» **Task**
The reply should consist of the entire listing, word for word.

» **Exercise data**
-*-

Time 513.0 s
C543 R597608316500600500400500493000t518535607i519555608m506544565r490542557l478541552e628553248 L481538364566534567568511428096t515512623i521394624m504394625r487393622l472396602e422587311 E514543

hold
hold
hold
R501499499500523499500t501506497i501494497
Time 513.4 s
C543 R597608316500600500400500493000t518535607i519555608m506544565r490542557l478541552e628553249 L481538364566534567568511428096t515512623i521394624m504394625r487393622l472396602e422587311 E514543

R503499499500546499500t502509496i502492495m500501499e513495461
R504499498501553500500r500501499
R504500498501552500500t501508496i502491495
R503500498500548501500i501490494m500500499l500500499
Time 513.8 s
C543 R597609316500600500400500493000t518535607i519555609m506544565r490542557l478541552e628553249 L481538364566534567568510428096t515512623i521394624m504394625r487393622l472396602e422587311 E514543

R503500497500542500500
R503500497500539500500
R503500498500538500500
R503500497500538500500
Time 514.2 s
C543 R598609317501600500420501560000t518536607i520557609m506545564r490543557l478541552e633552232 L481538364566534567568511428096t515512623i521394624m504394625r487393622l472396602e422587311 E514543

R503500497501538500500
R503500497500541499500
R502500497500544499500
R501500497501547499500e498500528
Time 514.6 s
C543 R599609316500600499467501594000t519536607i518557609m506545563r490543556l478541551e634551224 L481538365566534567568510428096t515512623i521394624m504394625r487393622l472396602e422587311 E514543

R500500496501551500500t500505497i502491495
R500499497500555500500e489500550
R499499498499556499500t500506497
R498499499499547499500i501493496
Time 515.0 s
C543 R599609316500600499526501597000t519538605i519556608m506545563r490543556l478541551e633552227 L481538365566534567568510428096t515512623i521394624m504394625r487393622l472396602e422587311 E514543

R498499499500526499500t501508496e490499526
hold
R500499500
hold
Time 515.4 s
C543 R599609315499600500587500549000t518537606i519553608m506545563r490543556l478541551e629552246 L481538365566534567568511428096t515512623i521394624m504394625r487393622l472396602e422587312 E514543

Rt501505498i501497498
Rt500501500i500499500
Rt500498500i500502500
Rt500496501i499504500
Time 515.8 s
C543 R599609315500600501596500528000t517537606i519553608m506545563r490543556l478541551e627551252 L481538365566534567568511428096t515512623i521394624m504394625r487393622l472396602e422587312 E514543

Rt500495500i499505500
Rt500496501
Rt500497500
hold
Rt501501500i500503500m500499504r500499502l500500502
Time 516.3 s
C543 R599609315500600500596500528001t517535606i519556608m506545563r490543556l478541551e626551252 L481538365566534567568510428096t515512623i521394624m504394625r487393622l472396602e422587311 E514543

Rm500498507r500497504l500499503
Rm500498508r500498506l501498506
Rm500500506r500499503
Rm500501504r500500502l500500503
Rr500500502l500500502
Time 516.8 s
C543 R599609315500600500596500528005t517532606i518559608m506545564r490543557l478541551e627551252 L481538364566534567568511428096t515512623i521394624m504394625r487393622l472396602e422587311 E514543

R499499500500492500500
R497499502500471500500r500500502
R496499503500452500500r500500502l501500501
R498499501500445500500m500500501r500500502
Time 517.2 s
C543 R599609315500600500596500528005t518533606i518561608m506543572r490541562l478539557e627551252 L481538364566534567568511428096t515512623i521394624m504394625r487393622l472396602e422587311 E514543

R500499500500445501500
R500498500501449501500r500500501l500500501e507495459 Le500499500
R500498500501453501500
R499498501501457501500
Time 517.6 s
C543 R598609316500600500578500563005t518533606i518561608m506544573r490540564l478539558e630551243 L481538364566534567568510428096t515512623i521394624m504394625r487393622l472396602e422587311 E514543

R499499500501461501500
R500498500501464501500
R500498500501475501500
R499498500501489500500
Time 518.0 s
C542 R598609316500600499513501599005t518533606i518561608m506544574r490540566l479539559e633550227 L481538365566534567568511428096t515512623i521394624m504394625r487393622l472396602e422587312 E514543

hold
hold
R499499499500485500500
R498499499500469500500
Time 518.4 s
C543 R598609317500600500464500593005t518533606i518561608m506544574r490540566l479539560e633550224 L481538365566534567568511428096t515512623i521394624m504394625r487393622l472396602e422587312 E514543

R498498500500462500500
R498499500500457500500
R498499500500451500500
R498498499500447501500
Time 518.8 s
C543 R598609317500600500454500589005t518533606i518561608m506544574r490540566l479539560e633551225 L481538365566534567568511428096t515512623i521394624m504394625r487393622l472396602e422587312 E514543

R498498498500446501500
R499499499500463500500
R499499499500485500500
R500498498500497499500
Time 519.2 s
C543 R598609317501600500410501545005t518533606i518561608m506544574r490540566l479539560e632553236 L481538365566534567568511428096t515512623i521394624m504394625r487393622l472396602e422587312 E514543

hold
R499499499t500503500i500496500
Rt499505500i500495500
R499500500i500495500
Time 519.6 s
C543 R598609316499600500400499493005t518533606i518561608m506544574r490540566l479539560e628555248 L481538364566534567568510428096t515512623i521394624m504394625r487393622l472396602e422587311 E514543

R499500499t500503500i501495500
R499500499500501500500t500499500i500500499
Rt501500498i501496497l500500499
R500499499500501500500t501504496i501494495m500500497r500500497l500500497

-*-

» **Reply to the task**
Time 513.0 s
C543 R597608316500600500400500493000t518535607i519555608m506544565r490542557l478541552e628553248 L481538364566534567568511428096t515512623i521394624m504394625r487393622l472396602e422587311 E514543

hold
hold
hold
R501499499500523499500t501506497i501494497
Time 513.4 s
C543 R597608316500600500400500493000t518535607i519555608m506544565r490542557l478541552e628553249 L481538364566534567568511428096t515512623i521394624m504394625r487393622l472396602e422587311 E514543

R503499499500546499500t502509496i502492495m500501499e513495461
R504499498501553500500r500501499
R504500498501552500500t501508496i502491495
R503500498500548501500i501490494m500500499l500500499
Time 513.8 s
C543 R597609316500600500400500493000t518535607i519555609m506544565r490542557l478541552e628553249 L481538364566534567568510428096t515512623i521394624m504394625r487393622l472396602e422587311 E514543

R503500497500542500500
R503500497500539500500
R503500498500538500500
R503500497500538500500
Time 514.2 s
C543 R598609317501600500420501560000t518536607i520557609m506545564r490543557l478541552e633552232 L481538364566534567568511428096t515512623i521394624m504394625r487393622l472396602e422587311 E514543

R503500497501538500500
R503500497500541499500
R502500497500544499500
R501500497501547499500e498500528
Time 514.6 s
C543 R599609316500600499467501594000t519536607i518557609m506545563r490543556l478541551e634551224 L481538365566534567568510428096t515512623i521394624m504394625r487393622l472396602e422587311 E514543

R500500496501551500500t500505497i502491495
R500499497500555500500e489500550
R499499498499556499500t500506497
R498499499499547499500i501493496
Time 515.0 s
C543 R599609316500600499526501597000t519538605i519556608m506545563r490543556l478541551e633552227 L481538365566534567568510428096t515512623i521394624m504394625r487393622l472396602e422587311 E514543

R498499499500526499500t501508496e490499526
hold
R500499500
hold
Time 515.4 s
C543 R599609315499600500587500549000t518537606i519553608m506545563r490543556l478541551e629552246 L481538365566534567568511428096t515512623i521394624m504394625r487393622l472396602e422587312 E514543

Rt501505498i501497498
Rt500501500i500499500
Rt500498500i500502500
Rt500496501i499504500
Time 515.8 s
C543 R599609315500600501596500528000t517537606i519553608m506545563r490543556l478541551e627551252 L481538365566534567568511428096t515512623i521394624m504394625r487393622l472396602e422587312 E514543

Rt500495500i499505500
Rt500496501
Rt500497500
hold
Rt501501500i500503500m500499504r500499502l500500502
Time 516.3 s
C543 R599609315500600500596500528001t517535606i519556608m506545563r490543556l478541551e626551252 L481538365566534567568510428096t515512623i521394624m504394625r487393622l472396602e422587311 E514543

Rm500498507r500497504l500499503
Rm500498508r500498506l501498506
Rm500500506r500499503
Rm500501504r500500502l500500503
Rr500500502l500500502
Time 516.8 s
C543 R599609315500600500596500528005t517532606i518559608m506545564r490543557l478541551e627551252 L481538364566534567568511428096t515512623i521394624m504394625r487393622l472396602e422587311 E514543

R499499500500492500500
R497499502500471500500r500500502
R496499503500452500500r500500502l501500501
R498499501500445500500m500500501r500500502
Time 517.2 s
C543 R599609315500600500596500528005t518533606i518561608m506543572r490541562l478539557e627551252 L481538364566534567568511428096t515512623i521394624m504394625r487393622l472396602e422587311 E514543

R500499500500445501500
R500498500501449501500r500500501l500500501e507495459 Le500499500
R500498500501453501500
R499498501501457501500
Time 517.6 s
C543 R598609316500600500578500563005t518533606i518561608m506544573r490540564l478539558e630551243 L481538364566534567568510428096t515512623i521394624m504394625r487393622l472396602e422587311 E514543

R499499500501461501500
R500498500501464501500
R500498500501475501500
R499498500501489500500
Time 518.0 s
C542 R598609316500600499513501599005t518533606i518561608m506544574r490540566l479539559e633550227 L481538365566534567568511428096t515512623i521394624m504394625r487393622l472396602e422587312 E514543

hold
hold
R499499499500485500500
R498499499500469500500
Time 518.4 s
C543 R598609317500600500464500593005t518533606i518561608m506544574r490540566l479539560e633550224 L481538365566534567568511428096t515512623i521394624m504394625r487393622l472396602e422587312 E514543

R498498500500462500500
R498499500500457500500
R498499500500451500500
R498498499500447501500
Time 518.8 s
C543 R598609317500600500454500589005t518533606i518561608m506544574r490540566l479539560e633551225 L481538365566534567568511428096t515512623i521394624m504394625r487393622l472396602e422587312 E514543

R498498498500446501500
R499499499500463500500
R499499499500485500500
R500498498500497499500
Time 519.2 s
C543 R598609317501600500410501545005t518533606i518561608m506544574r490540566l479539560e632553236 L481538365566534567568511428096t515512623i521394624m504394625r487393622l472396602e422587312 E514543

hold
R499499499t500503500i500496500
Rt499505500i500495500
R499500500i500495500
Time 519.6 s
C543 R598609316499600500400499493005t518533606i518561608m506544574r490540566l479539560e628555248 L481538364566534567568510428096t515512623i521394624m504394625r487393622l472396602e422587311 E514543

R499500499t500503500i501495500
R499500499500501500500t500499500i500500499
Rt501500498i501496497l500500499
R500499499500501500500t501504496i501494495m500500497r500500497l500500497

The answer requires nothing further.